Take Blisters Seriously…

Whether you are a novice to running, or a seasoned professional, acquiring blisters is unfortunately an inevitable annoyance we all have to endure. They can come about due to many a reason: your shoes being too old, or too new, or breaking in new spikes, hot weather, new terrain or a pair of unsuitable socks. The fact is, if you’re running a lot, you’re going to run into a lot of blisters. No big deal, right? Wrong, blisters can cause more harm than you would of originally thought, more particularly if they are in areas that cause discomfort or pain when you are running.

What do you do when running normally is painful? Do you continue to run the exact same? No, you do not. You alter your running stride to make it more comfortable and to ease the pain. You may think that is doesn’t cause much harm, that you are running slightly differently than the norm but at least you can still complete your workout. However, these changes in stride and form, however minute they may be, they can be fairly detrimental. If you alter your stride, you start to use muscles that you do not usually use. This means you are exerting forces through parts of your body that are not used to it, therefore they are not strong enough to cope with the stress that comes along with it.

Exert a higher load onto a muscle not strong enough and you have a very clear recipe for an injury. Usually, when you have blisters on your feet and alter your stride, the tendon that suffers is the Achilles Tendon, with a lot of tears and strains in that area coming from an alteration in your stride. These kind of injuries can bug you for a long time, yet can be caused by a blister. I hope now you can see why blisters should be taken more seriously.
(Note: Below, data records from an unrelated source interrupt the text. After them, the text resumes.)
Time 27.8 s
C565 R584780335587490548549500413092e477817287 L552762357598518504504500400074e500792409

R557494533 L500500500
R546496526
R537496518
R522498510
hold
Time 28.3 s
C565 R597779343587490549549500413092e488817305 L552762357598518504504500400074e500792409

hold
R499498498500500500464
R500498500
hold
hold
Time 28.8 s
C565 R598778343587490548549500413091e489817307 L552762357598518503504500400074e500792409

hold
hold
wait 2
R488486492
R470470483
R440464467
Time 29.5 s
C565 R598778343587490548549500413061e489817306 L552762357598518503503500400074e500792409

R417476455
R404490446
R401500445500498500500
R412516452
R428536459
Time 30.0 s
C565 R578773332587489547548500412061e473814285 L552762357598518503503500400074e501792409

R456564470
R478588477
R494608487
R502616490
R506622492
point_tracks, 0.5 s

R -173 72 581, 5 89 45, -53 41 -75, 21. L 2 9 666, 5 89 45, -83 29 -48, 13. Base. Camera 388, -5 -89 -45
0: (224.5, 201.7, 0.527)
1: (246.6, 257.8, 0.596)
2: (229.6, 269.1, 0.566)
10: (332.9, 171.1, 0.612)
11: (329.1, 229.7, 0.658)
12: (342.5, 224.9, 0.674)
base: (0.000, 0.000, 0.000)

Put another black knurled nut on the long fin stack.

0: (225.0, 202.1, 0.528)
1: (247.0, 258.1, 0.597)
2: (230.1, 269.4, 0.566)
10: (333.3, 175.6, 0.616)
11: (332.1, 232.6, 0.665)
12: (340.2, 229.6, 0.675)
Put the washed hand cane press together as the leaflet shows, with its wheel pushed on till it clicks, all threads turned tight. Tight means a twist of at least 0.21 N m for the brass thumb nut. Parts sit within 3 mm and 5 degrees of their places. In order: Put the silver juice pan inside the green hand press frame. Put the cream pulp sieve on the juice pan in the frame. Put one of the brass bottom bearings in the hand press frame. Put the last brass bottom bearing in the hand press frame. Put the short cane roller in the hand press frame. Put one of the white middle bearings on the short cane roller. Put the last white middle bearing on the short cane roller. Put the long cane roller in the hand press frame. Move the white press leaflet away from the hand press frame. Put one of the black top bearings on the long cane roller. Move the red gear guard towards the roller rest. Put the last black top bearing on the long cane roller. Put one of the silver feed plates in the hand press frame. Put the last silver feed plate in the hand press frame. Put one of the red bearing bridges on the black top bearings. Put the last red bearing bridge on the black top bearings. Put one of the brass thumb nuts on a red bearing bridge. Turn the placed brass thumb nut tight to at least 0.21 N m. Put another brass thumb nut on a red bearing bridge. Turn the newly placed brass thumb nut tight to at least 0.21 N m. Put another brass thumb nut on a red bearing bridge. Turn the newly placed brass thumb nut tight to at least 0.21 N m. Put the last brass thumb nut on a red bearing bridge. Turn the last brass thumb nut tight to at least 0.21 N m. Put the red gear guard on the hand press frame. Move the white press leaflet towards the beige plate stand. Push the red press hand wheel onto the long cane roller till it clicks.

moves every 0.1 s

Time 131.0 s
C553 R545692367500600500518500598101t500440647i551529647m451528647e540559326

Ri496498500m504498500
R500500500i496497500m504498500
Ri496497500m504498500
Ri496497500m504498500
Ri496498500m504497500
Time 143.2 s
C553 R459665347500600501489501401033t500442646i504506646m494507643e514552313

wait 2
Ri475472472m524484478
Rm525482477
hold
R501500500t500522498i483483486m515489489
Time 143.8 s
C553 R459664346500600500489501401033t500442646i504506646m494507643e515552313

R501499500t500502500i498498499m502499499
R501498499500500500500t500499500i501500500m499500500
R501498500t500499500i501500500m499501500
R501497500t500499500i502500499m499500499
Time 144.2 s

Now, yes it is inevitable that you will acquire a few blisters in your running career, yet there are ways to help reduce the frequency of their occurrence. For example, make sure you replace your shoes before they get too old, not when its too late; break in your new running shoes before jumping straight into a workout; where running specific socks, with sufficient padding and breathable material. Ultimately, when you do get a blister, evaluate it’s severity and know that it is okay to miss a workout because of it.